There are 2 options to train your own recognition model:
1. Open-source approach
For the open-source approach, you can use your own data or generate your own dataset. To generate your own data, we recommend using
TextRecognitionDataGenerator. We provide an example of a dataset here.
After you have a dataset, you can train your own model by following this repository
deep-text-recognition-benchmark.
The network needs to be fully convolutional in order to predict flexible text length. Our current network is 'None-VGG-BiLSTM-CTC'.
Once you have your trained model (a .pth
file), you need 2 additional files describing recognition network architecture and model configuration.
An example is provided in custom_example.zip
file here.
Please do not create an issue about data generation and model training in this repository. If you have any question regarding data generation and model training, please ask in the respective repositories.
Note: We also provide our version of a training script here. It is a modified version from deep-text-recognition-benchmark.
2. Web-based approach
Jaided AI provides a web-based (paid) service for training your own model here. You can train your model on the cloud and export it for local deployment. All 3 files are downloadable once the model has finished training.

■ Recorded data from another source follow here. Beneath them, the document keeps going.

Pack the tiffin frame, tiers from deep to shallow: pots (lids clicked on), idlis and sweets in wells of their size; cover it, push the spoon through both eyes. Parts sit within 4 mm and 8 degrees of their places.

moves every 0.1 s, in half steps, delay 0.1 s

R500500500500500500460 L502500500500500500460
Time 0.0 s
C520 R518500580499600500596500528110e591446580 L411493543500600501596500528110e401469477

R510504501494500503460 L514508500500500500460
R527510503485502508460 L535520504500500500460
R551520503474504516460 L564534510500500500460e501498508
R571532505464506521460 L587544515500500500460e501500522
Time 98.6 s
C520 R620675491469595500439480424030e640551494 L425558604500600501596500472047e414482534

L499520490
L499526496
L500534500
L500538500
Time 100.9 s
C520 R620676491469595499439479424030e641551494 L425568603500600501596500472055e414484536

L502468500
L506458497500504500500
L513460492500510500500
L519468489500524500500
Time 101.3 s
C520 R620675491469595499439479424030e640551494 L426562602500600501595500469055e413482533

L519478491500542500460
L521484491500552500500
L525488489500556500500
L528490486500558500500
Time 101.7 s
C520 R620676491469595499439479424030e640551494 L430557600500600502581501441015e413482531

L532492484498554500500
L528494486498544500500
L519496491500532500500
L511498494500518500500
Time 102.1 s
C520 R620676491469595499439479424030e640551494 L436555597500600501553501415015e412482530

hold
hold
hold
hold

To use your own recognition model, you need the three files from the open-source or web-based approach above. These three files have to share the same name (i.e. yourmodel.pth
, yourmodel.yaml
, yourmodel.py
) that you will then use to call your model with in the EasyOCR API.
We provide custom_example.zip
as an example. Please download, extract and place custom_example.py
, custom_example.yaml
in the user_network_directory
(default = ~/.EasyOCR/user_network
) and place custom_example.pth
in model directory (default = ~/.EasyOCR/model
)
Once you place all 3 files in their respective places, you can use custom_example
by
specifying recog_network
like this reader = easyocr.Reader(['en'], recog_network='custom_example')
.